And on that, Rouge came running into the room. He was built on the same scale as Porthos, and had the same red hair but in a more startling red, from whence his name came. When Porthos had gotten older and thought about it, he’d realized there was a high prevalence of redheads in the village, and it hadn’t taken him very long at all to imagine that all his ancestors must have been very close to their serfs and servants and farmers.
He was wearing a doublet and hose in dark brown velvet and no one—no one would have thought that he was anything but at the very least minor nobility. Of course, Porthos was used to this, to the bourgeoisie and businessmen of Paris putting on airs that dwarfed the nobility. What he wasn’t used to was seeing it in his native village and amid his own friends.
But he had not a moment to feel awkward, as Rouge was grabbing at both his hands, and presently pulling the unresisting Porthos into a joyous embrace and pounding on Porthos’s back in a transport of excitement. “Pierre, you fool,” he said, in turn.

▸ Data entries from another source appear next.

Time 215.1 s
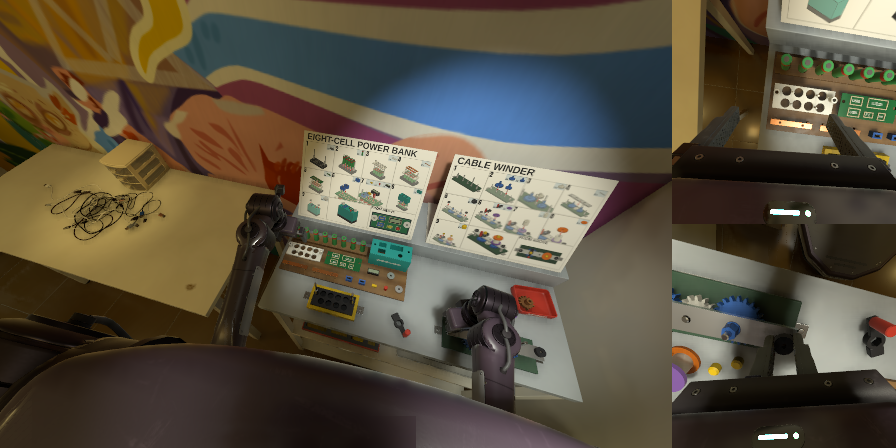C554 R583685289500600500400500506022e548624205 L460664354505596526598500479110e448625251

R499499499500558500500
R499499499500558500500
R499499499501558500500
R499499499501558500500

Porthos stepped back and blinked. “Rouge,” he said. And with a look to the side. “And Morgaine. You haven’t changed.”
“Neither have you,” Morgaine said saucily. Her tongue had always overrun her. “Despite that uniform of the musketeers, which I must say becomes you very well.”
“Uh . . . Your clothes become you well too,” Porthos said.
And at this, Rouge let out a peal of laughter. “Indeed. Everything has prospered since my father died, Pierre, everything.” He looked behind Porthos’s shoulder at the men standing in the doorway and said, “But we are being veritable rabble, not bringing your friends in.” He called behind his shoulder, “Jean, Francois, go and get these gentlemen’s horses, and take them to the stable.”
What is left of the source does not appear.